Have I mentioned my friend, local historian Rob Ketcherside? He is the vice president of the Capitol Hill Historical Society, author of Lost Seattle, and blogs about “New Seattle history, mostly,” at Ba-kground.com. I first made his acquaintance when I was a contributor to Crosscut.com and came across his article “Why light rail was predestined for Martin Luther King Jr. Way.”

One of his blog posts is on NW Brygger Place, which runs around 650 feet from 26th Avenue NW in the east to 28th Avenue NW in the west, just south of NW 60th Street and the Ballard Community Center and Playfield. Its namesake was Anna Sophia Brygger (1853–1940), an immigrant from Norway, who also named Brygger Drive W in Magnolia after herself. Do check it out, along with the rest of his posts.

Map of Brygger's 1st Home and 2nd Home Additions, Ballard, 1912 Baist Atlas
Map of Brygger’s 1st Home and 2nd Home Additions, Ballard, 1912 Baist’s Real Estate Atlas

Post Avenue

Counting Post Avenue and Post Alley as one street, and ignoring a couple of block-long gaps, this street runs about ¾ of a mile from Yesler Way in the southeast to Virginia Street in the northwest. (Post Avenue becomes Post Alley northwest of Seneca Street.) According to local historian Jean Sherrard, writing at PaulDorpat.com, it was named for the offices of the Seattle Post, predecessor of today’s Seattle Post-Intelligencer newspaper, which was built at the corner of Yesler and Post in 1881.

Seattle Post Building, by Asahel Curtis
Seattle Post Building, by Asahel Curtis

N Clogston Way

N Clogston Way, which runs a mere 200 feet east from Green Lake Way N to a dead end, between N 54th and N 55th Streets, was named after a Union veteran of the Civil War, as Valarie Bunn of Wedgwood in Seattle History notified me tonight.

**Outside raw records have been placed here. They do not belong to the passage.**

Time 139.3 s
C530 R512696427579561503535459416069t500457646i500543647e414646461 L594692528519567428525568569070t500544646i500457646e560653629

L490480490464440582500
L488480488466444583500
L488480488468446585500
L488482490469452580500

John D. Clogston served “with the 9th Regiment, New Hampshire Infantry. On the 13th of December, 1862, Clogston was wounded in battle at Fredericksburg, Virginia, losing part of his right hand. His injury was so severe that he was discharged on February 6, 1863.” He and his bride, Lucinda, moved to Seattle in 1889, just a few months after the Great Seattle Fire; he died 20 years later at the age of 71.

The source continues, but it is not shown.